Breast Cancer Forum Analysis
- Category: Data Analysis
- Company: Private Client (UpWork)
- Code Repo: Private
- Language: Python
Worked on a long-term, multi-stage project on UpWork to perform exploratory analysis including a multi-stage project involving data scraping, exploratory analysis (using sentiment extraction) and unsupervised clustering.
Data Scraping
Initially worked on a simple bot that scraped HTML pages from the Inspire Medical Forum. However, the forum restricts user information to only logged-in users. Thus, in the second phase, developed a crawler bot using Python's excellent Selenium library that could log-in and scrape user and thread information using a Chrome instance.With the help of this bot, I scraped over 50k user posts on threads and around 6k user profiles.
Sentiment Analysis
Performed sentiment analysis to extract the sentiment of user posts using two approaches,• Positive and Negative words approach which weighs the use of positive words against negative words to score a certain sentence.

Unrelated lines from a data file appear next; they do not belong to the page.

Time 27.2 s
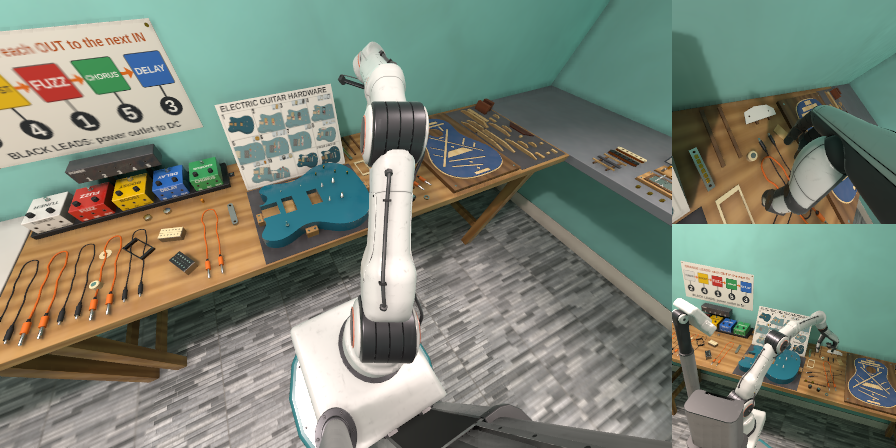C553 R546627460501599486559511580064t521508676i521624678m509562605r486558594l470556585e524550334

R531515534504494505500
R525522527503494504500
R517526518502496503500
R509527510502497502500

• An open-source lexicon and rule-based sentiment analysis tool called vaderSentiment that is specifically attuned to sentiments expressed in social media.
K-Means Clustering
Used an the unsupervised clustering method, called K-Means clustering, to cluster posts based on different metrics including,• Medical Drugs discussed in the post as categorical variables. The drugs were extracted based on lexicons provided by the client. Used exact match heuristics to extract their similarity.
• Sentiment score of the post.
• Similarity of the user's interests and communities they were member of who created that post.